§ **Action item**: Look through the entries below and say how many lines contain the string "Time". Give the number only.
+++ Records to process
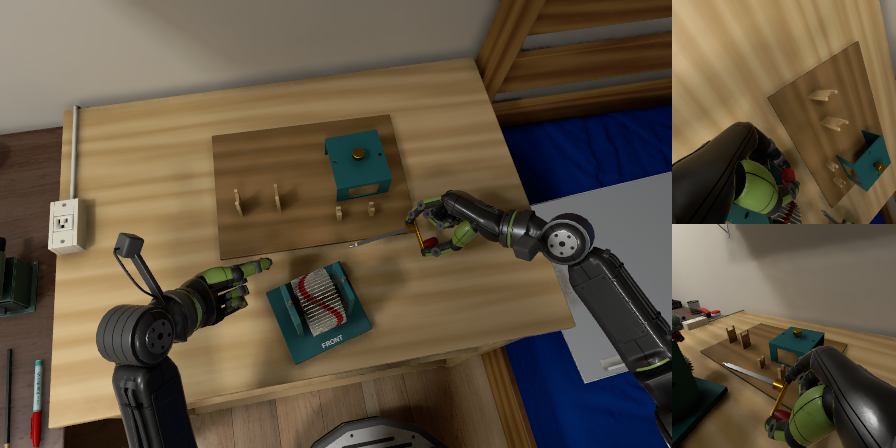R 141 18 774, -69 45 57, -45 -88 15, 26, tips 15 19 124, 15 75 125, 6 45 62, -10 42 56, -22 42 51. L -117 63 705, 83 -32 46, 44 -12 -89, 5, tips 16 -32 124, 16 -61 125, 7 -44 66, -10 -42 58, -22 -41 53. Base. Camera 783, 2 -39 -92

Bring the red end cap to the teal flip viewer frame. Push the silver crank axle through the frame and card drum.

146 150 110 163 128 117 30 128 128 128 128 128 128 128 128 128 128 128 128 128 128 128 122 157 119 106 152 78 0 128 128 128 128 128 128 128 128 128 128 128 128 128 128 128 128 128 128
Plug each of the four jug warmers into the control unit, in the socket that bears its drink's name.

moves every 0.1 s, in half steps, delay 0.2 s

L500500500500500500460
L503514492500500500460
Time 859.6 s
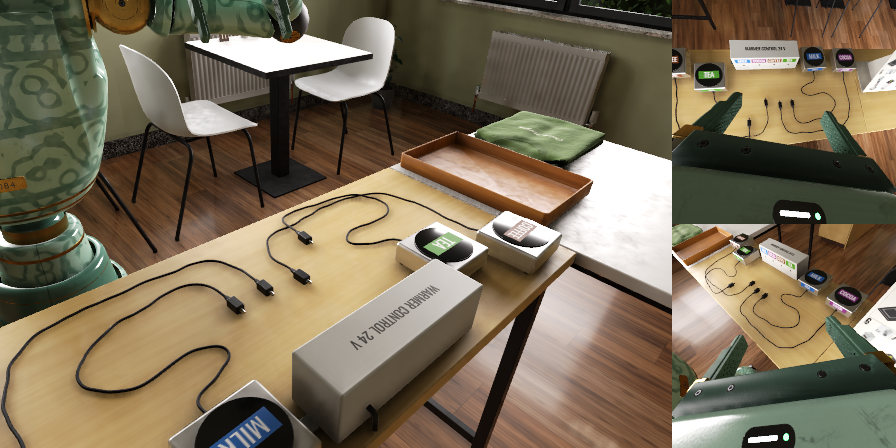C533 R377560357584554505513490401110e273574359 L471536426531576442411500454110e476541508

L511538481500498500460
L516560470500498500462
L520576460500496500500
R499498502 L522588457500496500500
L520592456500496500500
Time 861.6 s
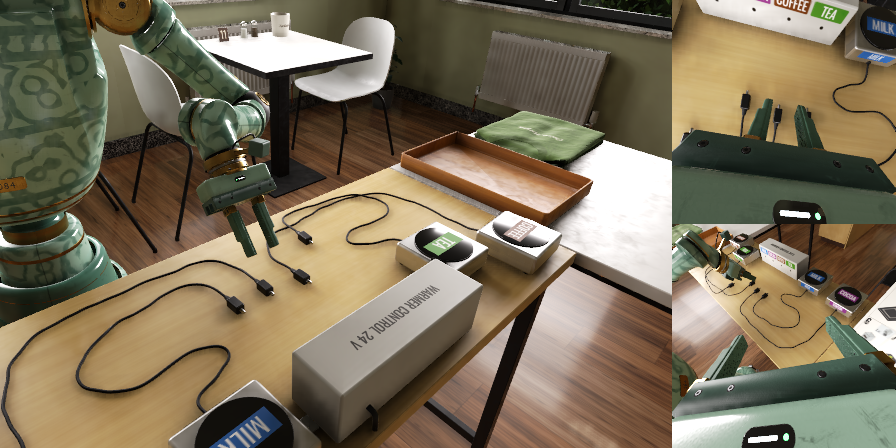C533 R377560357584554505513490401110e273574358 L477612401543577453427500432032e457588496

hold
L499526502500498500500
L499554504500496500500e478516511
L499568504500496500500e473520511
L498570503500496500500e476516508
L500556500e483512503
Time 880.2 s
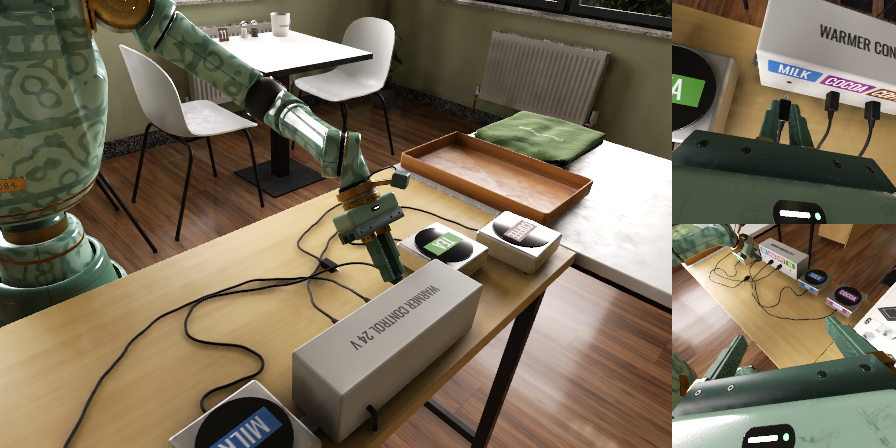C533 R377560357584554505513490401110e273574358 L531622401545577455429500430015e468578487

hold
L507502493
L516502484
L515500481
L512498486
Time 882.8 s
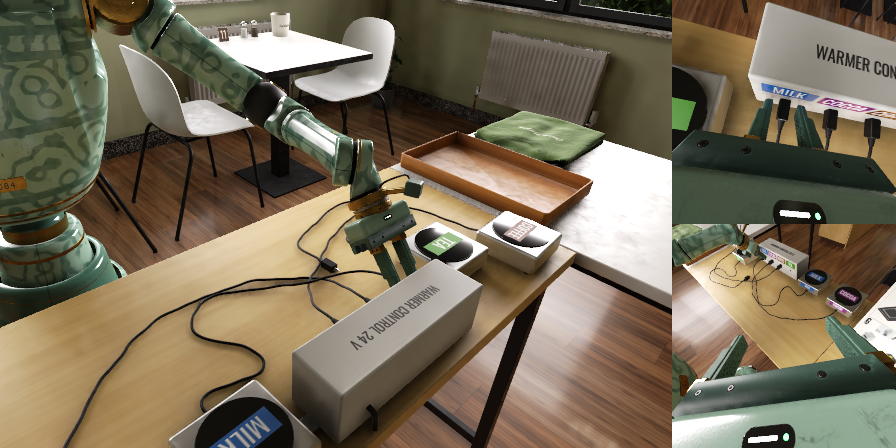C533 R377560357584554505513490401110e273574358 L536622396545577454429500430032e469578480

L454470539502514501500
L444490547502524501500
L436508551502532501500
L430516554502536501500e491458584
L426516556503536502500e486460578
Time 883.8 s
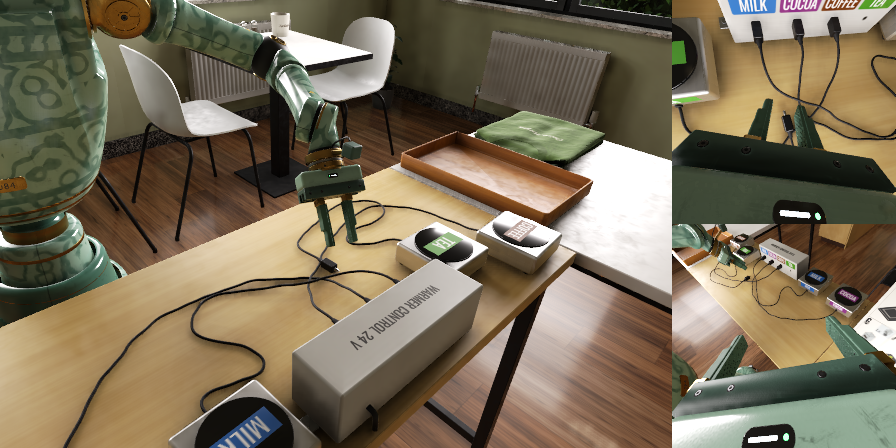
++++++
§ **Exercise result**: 5